Component Description Path
root Home and landing pages docs/root/
guides Feature and usage docs, how-to guides and tutorials docs/guides/
reference API and configuration references docs/reference/
orbs CircleCI orbs documentation docs/orbs/
server-admin Server administration guides docs/server-admin-4.*/
services Field engineering service information docs/services
contributors Contributor guidelines docs/contributors/

File Organization

Within each component, content follows this structure:

component/
├── antora.yml            # Component metadata and configuration
└── modules/
    ├── ROOT/             # Default module
    │   ├── nav.adoc      # Navigation file for the module
    │   ├── pages/        # Content pages as AsciiDoc files
    │   │   └── index.adoc # Landing page for this module
    │   ├── partials/     # Reusable content fragments
    │   ├── examples/     # Code examples
    │   └── assets/       # Images and other assets
    │       └── images/   # Image files
    └── [module-name]/    # Additional modules if needed
        └── ...

AsciiDoc Essentials

The CircleCI docs site uses AsciiDoc for content authoring.
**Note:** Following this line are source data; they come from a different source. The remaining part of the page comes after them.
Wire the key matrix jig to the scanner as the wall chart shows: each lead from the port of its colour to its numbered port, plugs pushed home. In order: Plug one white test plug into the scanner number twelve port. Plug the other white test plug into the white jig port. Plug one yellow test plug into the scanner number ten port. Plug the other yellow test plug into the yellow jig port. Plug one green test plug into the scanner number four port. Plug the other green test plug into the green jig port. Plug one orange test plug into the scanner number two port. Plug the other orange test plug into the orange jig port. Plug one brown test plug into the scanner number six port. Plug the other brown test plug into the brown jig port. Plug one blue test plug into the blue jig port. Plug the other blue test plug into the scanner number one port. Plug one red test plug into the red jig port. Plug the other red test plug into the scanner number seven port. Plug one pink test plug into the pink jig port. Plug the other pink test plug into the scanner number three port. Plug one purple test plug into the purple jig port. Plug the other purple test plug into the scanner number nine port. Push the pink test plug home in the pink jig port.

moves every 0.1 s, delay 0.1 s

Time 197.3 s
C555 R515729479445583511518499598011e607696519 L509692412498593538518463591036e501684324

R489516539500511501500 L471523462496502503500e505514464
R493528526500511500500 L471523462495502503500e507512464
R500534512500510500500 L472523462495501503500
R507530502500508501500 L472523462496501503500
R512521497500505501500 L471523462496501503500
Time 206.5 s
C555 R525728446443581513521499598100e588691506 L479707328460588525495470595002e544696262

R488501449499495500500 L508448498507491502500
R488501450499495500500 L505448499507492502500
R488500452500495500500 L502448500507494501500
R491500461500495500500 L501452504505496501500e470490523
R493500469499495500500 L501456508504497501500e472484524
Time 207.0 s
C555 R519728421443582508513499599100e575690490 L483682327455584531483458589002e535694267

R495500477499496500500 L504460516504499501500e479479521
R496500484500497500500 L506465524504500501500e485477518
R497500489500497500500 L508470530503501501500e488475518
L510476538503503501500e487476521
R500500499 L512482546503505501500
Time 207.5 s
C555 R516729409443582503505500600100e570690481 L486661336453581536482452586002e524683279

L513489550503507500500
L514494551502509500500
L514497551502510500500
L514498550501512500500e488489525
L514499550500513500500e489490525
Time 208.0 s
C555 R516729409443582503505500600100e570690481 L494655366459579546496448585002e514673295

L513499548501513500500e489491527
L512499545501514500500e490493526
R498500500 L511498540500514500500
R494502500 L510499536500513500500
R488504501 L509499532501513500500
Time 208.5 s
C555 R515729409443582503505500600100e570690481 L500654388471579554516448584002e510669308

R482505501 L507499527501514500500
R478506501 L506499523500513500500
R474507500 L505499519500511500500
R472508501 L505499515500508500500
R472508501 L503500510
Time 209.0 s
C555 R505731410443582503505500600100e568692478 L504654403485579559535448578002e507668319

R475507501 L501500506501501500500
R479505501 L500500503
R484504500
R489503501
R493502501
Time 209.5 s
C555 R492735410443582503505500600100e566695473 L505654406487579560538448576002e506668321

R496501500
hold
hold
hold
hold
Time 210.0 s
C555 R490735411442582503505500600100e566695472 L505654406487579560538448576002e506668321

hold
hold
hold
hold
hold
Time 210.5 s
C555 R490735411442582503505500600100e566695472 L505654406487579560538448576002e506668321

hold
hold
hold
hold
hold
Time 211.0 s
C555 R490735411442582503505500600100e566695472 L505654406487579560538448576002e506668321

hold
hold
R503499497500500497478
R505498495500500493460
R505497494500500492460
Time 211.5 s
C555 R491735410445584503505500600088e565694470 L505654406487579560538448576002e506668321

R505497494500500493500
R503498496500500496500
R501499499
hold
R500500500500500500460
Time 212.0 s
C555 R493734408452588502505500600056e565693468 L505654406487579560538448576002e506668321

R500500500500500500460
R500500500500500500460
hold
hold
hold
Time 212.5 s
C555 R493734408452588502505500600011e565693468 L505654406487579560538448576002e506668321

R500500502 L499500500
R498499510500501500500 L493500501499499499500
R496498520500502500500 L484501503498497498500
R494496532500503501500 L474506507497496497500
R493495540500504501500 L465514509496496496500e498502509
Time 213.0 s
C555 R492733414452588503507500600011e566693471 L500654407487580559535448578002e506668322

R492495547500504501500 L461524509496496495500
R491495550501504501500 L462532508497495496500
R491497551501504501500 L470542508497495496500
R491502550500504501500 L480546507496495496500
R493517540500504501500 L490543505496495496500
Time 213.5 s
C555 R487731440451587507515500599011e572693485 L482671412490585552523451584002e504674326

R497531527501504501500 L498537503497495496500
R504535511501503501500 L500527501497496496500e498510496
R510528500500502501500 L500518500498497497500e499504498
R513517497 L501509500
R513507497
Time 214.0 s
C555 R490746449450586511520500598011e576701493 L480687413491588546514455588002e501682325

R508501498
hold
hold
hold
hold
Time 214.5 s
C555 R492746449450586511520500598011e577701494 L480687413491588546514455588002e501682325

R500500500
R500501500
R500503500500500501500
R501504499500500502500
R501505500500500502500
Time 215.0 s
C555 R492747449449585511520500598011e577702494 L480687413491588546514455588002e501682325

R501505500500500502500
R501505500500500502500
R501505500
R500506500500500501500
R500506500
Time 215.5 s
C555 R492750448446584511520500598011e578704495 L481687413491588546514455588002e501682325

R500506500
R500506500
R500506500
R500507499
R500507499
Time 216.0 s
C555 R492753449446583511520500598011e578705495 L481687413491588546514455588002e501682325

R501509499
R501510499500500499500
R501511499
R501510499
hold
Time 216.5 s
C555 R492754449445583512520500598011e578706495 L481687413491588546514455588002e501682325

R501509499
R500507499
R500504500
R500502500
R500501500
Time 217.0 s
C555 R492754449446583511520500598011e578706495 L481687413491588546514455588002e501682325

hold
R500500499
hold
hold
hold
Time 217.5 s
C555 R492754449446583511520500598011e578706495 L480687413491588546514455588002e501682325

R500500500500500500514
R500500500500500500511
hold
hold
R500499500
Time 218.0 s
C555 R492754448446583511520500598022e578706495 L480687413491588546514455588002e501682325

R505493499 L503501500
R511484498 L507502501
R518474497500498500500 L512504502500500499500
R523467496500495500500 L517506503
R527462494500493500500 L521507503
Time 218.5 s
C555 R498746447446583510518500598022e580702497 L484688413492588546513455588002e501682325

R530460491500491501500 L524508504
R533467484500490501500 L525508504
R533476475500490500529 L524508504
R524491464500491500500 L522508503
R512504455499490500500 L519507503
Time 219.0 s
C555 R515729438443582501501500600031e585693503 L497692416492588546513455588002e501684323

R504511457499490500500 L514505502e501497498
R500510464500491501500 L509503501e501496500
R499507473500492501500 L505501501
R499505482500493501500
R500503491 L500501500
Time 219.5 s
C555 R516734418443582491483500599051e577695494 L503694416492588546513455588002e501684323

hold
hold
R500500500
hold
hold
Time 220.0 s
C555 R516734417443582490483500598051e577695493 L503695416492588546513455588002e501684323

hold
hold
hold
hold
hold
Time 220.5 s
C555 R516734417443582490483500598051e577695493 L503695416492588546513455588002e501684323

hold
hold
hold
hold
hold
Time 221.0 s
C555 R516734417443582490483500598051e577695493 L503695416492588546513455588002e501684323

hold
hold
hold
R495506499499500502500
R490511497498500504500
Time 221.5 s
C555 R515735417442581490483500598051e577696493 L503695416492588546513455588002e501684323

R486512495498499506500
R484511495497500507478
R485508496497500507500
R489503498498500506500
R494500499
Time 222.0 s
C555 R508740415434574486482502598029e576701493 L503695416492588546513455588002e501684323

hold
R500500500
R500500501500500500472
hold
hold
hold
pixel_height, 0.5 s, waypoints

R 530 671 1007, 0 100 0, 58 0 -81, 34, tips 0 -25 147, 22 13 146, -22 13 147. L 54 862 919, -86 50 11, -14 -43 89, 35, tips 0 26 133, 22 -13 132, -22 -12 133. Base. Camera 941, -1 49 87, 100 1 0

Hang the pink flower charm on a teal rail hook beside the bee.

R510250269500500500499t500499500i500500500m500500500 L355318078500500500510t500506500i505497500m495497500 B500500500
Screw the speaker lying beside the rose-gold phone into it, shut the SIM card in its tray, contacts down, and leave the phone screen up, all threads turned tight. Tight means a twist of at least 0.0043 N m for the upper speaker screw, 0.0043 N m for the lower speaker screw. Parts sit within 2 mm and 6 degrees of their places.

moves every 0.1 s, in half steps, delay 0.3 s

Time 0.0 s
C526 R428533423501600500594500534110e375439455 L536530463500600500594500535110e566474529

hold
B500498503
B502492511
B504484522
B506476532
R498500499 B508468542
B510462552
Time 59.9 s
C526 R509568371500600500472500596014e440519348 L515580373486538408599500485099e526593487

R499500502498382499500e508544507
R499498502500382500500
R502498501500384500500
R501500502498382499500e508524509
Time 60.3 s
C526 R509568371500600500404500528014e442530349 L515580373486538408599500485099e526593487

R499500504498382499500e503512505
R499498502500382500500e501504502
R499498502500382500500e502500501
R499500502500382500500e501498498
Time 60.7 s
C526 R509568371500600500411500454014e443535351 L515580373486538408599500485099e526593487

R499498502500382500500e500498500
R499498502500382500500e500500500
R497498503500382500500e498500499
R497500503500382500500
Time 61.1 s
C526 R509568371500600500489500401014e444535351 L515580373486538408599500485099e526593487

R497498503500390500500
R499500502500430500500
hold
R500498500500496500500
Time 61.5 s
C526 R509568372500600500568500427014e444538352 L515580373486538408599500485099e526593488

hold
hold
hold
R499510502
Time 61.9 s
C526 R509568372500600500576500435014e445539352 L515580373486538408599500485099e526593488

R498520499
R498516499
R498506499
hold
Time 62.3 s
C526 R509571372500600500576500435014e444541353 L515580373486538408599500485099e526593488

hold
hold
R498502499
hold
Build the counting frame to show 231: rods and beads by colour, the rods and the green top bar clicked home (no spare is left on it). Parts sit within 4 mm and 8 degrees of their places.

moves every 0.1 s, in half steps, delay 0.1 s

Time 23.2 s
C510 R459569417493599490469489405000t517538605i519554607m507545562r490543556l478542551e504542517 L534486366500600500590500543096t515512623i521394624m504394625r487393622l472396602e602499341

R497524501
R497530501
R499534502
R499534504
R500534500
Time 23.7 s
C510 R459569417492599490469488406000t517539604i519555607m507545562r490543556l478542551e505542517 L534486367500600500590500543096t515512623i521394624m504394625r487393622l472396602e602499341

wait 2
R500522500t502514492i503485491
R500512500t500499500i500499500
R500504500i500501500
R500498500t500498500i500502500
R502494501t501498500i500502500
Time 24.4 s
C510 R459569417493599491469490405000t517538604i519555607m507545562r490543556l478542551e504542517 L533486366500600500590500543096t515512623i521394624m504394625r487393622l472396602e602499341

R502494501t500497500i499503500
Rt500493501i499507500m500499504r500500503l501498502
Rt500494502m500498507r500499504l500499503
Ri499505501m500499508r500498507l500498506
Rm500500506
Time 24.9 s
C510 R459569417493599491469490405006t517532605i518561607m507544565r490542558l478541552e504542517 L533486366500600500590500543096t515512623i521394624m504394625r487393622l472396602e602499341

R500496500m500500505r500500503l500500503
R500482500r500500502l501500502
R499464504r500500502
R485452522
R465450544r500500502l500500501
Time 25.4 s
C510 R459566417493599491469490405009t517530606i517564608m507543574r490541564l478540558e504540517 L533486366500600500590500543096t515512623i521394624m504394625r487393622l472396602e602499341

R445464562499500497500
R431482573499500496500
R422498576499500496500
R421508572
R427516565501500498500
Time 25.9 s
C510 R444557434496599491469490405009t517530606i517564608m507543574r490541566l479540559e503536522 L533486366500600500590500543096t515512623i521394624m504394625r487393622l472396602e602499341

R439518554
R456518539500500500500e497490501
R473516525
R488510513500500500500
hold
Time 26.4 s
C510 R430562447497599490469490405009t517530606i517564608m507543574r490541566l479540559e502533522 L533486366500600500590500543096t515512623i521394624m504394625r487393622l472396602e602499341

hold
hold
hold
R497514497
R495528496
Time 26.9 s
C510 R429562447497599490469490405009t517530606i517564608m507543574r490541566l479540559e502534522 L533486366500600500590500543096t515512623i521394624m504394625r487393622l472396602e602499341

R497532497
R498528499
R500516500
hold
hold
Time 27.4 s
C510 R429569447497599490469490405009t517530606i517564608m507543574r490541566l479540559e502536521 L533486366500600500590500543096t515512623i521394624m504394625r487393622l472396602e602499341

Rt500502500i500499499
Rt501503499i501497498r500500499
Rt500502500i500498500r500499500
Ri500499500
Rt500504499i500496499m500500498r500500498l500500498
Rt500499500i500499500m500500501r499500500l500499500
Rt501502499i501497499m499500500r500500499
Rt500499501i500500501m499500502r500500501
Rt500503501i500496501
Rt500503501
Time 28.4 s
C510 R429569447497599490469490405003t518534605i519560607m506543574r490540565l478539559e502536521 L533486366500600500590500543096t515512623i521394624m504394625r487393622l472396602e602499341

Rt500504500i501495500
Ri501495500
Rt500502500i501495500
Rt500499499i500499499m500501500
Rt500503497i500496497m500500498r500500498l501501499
For a guide to using AsciiDoc and writing to follow the CircleCI docs style, see the following pages:

Navigation Files

The nav.adoc file defines the sidebar navigation structure:

* xref:index.adoc[Getting Started]
** xref:installation.adoc[Installation]
*** xref:requirements.adoc[System Requirements]
** xref:configuration.adoc[Configuration]
* xref:advanced.adoc[Advanced Topics]

Documentation Types

Structure your content based on its purpose:

  1. Tutorials: Learning-oriented, helping new users get started
  2. How-to Guides: Task-oriented, solving specific problems
  3. Technical Reference: Information-oriented, providing detailed specifications
  4. Explanations: Understanding-oriented, explaining concepts

Versioning Content

For version-specific content, use negative conditional statements (ifndef directive) :

ifndef::aws
This content is only visible for non-AWS pages and sections
endif::[]

Review Process

Self-Review Checklist

Before submitting content for review, check that:

  • The document follows the structure guidelines
  • All cross-references work correctly
  • Code examples are correct and tested
  • Images are optimized and have alt text
  • No spelling or grammatical errors
  • Content is technically accurate
  • Navigation entries are correctly formatted

Peer Review

All content should go through peer review:

  1. Create a pull request with your changes. Code ownders will be pinged for review automatically (docs team and PM team).
  2. Request review from subject matter experts, for most changes we will want a review from an engineer in the relevant team or the PM for the feature. The docs team can manage this process for you.
  3. Address any feedback or suggestions.
  4. Update based on technical accuracy review.
  5. Final editorial review for consistency and style.